Stats that show why you need a mobile first approach now


The other week someone asked me what an agency such as Rabbit (where I work) should be focusing on going forward.

My reply, was previously organisations have been talking about a digital first approach.   In other words, concentrate on online channels and content 1st, which then filters into the offline world.   However now the priority has to be mobile first,  you cater in the 1st instance for people who may be consuming your content via their smartphones.

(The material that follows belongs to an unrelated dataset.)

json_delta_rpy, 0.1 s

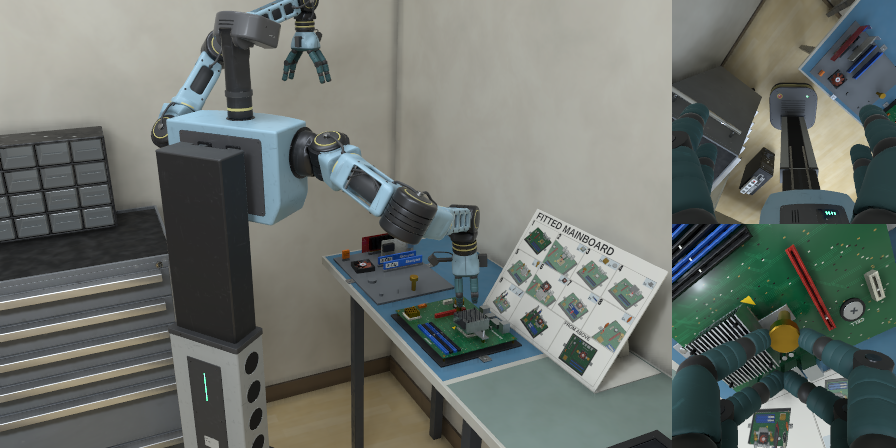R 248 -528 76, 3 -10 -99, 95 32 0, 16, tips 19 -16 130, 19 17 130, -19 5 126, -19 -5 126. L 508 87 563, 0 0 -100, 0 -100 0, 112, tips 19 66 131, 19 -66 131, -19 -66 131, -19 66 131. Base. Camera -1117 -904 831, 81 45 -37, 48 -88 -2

Sounds obvious enough, but some recent stats demonstrate the need to move from theory to practice:

  • Most in the UK had used an app (52%) a mobile browser (52.6%), and though the mobile games space is growing with 37% having played a game, 39% had accessed social networks via their mobile

  • In April for the first time in 40 months, social network apps overtook games.  Analytics company Flurry says mobile users spent 24 minutes each a day on games and social networks, with social networks slightly ahead.    Overall users Flurry tracked spent 77 minutes a day with mobile apps – so over an hour a day
  • A related study published in the Telegraph, found that smartphone owners make *fewer* telephone calls, spending five hours a week surfing the Internet on their devices
  • In March 2012, mobile devices accounted for 10% of traffic to online retail sites.  Separately, a study by SEO Agency Spy said that 54% of UK consumers had made a purchase via their mobiles, while only a minority (35%) would never consider it
  • A study involving 34,000 people worldwide by browser Opera found that in some countries almost half of new Internet users are mobile only.   Bear in mind that Opera pulls its data from its own users, and that Opera’s main focus is now mobile devices, but this is still significant

So what’s the conclusion?   In two, at the latest three years, mobile devices will be the main way of connecting to the Internet.   Younger consumers are already doing so, and various activities ranging from social media to online shopping are increasing on smartphones.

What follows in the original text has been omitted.